Friday, June 20, 2008

Support Your Local Lepidopterist

Our new home has something I consider to be of an added benefit: an established Southern yard. This was, to me, one of the selling points. The yards came complete with huge, old azaleas, a gardenia shrub, large trees and shrubs of various varieties and, in the front yard, two planned flower/shrub beds. While this is a good start, there is work to be done. Little or nothing has been done to the yard in any real fashion for the past couple of years. And, to quote one of my colleagues, the yard's a hot mess.

I'm one of those obsessive types that can't stand the idea of the yard looking so unkept. It's more than just the grass being mowed (which I've also done several times), but also the beds and shrubs just look pitiful. Even though we are essentially still walking around and amongst boxes in the house, every few days I feel the compulsion to do some landscaping.

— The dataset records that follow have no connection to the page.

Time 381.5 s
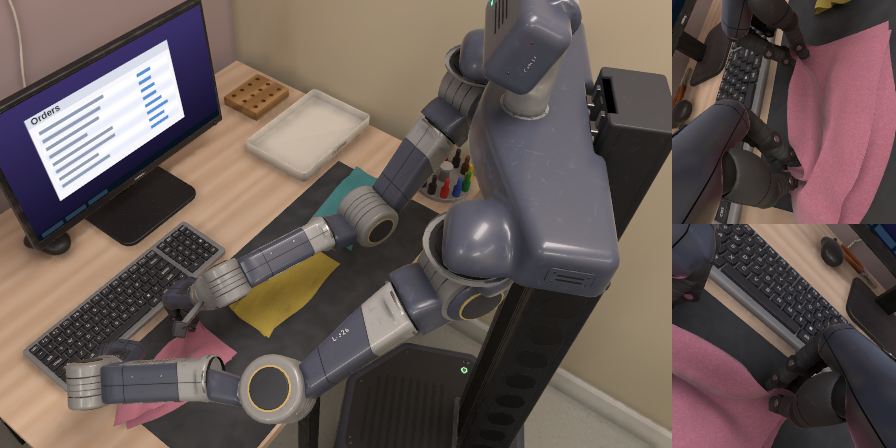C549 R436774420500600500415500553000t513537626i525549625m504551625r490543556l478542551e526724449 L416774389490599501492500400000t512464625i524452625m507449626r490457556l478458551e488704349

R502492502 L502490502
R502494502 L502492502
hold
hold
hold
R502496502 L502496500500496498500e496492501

The first major project was a bed of lantana. "My" lantana is the ornamental, hybrid type with the yellow flower clusters that can (thankfully) have the wood cut back when the foliage dies away in the fall. Of course, in late May when the flowers should have started their leafing, they looked scraggly and awful. Frankly, the whole bed was one long and tiresome exploration in Southern gardening gone wrong. The end of the bed closest to the street is anchored by a Sago palm (apparently expensive, definitely unsightly), the end farthest by a pine tree and some odd crepe myrtle trees I've never encountered before (and that's saying something). Around the bed are about a dozen lantana plants. None of this had been cared for. All needed pruning, shaping, fertilizing, mulching and whatever else I could think to throw at it. That would be after I raked out all of the pine straw and cones, not to mention the old pine bark used as mulch and bedding in a former life. So, I got to work. Raking was my first task.
After raking out the mounds and pounds of straw, cones and bark (not to mention screaming like a girly girl on more than one occasion when accosted by gargantuan palmetto bugs - this is why everyone should use cedar mulch), I had what resembled a clean bed. This is also when I discovered that my lantana bed was so much more. It was also an Iris bed (at least, that was my thought at the time). And, too, it was a daylily bed. And, it was where someone decided that a few clumps of random liriope should go. I'm still not sure what the thought process was here. These others are INSIDE the bed, and when the lantana is at full-steam-ahead strength, you wouldn't really be able to see them. But, before I just started randomly pulling out plants, I decided to let sleeping dogs, and all that. I'll give everything a season to change my mind, and then I'll do the random ripping (with the exception of the Asiatic lillies by the mailbox, but that another story).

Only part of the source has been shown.